Summary of strength of evidence
| Strength of evidence | Conclusions/comments | Baseline | Upgrade (levels) | Downgrade (levels) | |
|---|---|---|---|---|---|
| Patient-reported outcomes | |||||
| ODI | Very low | • Results of all patient-reported outcomes were similar between the CWO and OWO groups across two retrospective cohort studies with follow-up ranging from 2 to 5 y | Low | Inconsistency of results (1) | |
| Radiographic outcomes | |||||
| SVA | Low | • No statistically significant differences were reported in any radiographic outcome between the two treatment groups across four retrospective cohorts with mean follow-up periods ranging from 2.6 to 5 y (follow-up not reported by one study) | Low | ||
| Safety | |||||
| Blood loss | Low | • Blood loss was greater in the closing wedge compared with the opening wedge group across three retrospective cohorts | Low | ||
| Dural tear | Low | • No statistically significant differences between groups were reported in the risk of dural tear across four retrospective cohorts | Low | ||
| Paralytic ileus | Low | • The risk of paralytic ileus was less in the closing wedge vs. the opening wedge group across two retrospective cohorts: 5.9 vs. 16.7% and 0 vs. 10.5% | Low | ||
| Reoperation | Very low | • The risk of reoperation in the closing wedge vs. the opening wedge group varied across two retrospective cohorts: (0–20.0%) | Low | Imprecision of effect estimates (1) | |
| Neurological injury | Low | • The risks of transient radiculopathy, nerve root injury, and L2/L3 nerve palsy were similar in the closing wedge when compared with the opening wedge group across three retrospective cohorts (range, 5–10%) | Low | ||
Abbreviations: CWO, closing wedge osteotomy; OWO, open wedge osteotomy; ODI, Oswestry Disability Index; SRS, Scoliosis Research Society; SVA, sagittal vertical axis; VAS, visual analog scale.
Baseline quality: High = majority of articles Level I/II. Low = majority of articles Level III/IV.
Upgrade: Large magnitude of effect (1 or 2 levels); dose response gradient (1 level).
Downgrade: Inconsistency of results (1 or 2 levels); indirectness of evidence (1 or 2 levels); imprecision of effect estimates (1 or 2 levels).
Fig. 4A 45-year-old woman with a fixed coronal and sagittal spinal imbalance suffers from chronic back and leg pain.

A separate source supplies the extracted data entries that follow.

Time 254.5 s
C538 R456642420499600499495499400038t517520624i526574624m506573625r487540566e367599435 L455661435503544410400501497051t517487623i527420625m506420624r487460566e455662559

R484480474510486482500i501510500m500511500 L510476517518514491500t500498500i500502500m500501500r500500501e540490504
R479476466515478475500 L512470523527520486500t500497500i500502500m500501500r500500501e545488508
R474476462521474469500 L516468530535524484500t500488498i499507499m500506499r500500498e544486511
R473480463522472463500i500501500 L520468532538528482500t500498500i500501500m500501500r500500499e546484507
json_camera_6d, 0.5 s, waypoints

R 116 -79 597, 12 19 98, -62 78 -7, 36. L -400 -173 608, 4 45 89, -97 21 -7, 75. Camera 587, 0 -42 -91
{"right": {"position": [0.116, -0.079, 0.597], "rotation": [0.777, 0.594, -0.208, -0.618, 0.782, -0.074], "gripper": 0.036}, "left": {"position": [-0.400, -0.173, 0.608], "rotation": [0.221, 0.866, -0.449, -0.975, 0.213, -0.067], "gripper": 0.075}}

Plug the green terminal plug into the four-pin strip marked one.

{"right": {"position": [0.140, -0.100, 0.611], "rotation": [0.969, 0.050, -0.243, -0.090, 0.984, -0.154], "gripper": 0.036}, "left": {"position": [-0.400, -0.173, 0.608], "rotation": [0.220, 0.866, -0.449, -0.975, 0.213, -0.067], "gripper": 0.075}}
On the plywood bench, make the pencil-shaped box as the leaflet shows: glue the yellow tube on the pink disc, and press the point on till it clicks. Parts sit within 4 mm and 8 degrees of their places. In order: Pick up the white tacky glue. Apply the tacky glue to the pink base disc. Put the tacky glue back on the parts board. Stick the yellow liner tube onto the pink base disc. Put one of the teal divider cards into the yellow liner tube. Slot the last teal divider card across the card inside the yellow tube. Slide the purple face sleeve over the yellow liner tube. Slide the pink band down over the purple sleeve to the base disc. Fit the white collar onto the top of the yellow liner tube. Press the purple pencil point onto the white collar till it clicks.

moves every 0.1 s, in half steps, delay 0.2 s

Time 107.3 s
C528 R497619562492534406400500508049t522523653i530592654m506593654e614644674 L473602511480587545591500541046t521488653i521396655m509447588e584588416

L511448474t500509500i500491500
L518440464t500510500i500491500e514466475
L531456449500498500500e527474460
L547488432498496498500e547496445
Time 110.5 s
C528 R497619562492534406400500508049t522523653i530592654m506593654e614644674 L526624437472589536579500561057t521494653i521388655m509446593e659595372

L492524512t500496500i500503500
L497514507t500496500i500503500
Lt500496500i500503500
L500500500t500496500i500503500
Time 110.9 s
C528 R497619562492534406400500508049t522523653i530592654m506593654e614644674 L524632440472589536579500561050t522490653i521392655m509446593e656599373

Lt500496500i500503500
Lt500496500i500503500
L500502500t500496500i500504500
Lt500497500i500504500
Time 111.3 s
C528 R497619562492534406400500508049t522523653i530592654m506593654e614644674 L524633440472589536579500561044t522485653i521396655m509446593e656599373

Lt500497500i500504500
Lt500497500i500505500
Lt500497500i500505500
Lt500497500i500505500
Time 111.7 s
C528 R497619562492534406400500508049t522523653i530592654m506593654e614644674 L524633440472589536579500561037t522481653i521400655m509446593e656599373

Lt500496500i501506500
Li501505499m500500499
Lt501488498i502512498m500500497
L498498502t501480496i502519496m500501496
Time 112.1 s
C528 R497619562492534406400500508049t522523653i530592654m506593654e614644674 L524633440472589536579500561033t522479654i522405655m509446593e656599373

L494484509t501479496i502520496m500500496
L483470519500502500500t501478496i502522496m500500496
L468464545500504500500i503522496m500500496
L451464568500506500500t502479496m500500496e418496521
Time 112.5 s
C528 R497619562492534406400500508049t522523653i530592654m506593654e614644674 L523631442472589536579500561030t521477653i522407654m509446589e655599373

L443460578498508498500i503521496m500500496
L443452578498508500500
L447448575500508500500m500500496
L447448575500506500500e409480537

Patient needs to retrovert the pelvis and bend knees to have a horizontal gaze and compensate for loss of sagittal balance. Patient is known to have ankylosing spondylitis.
Fig. 5Asymmetrical spinal osteotomy consisting of pedicle subtraction and opening wedge osteotomy performed at L3, correcting both coronal and sagittal plan deformity.
Fig. 6Anatomical realignment achieved, sagittal and coronal balance restored.
Fig. 7Anatomical realignment achieved, sagittal and coronal balance restored.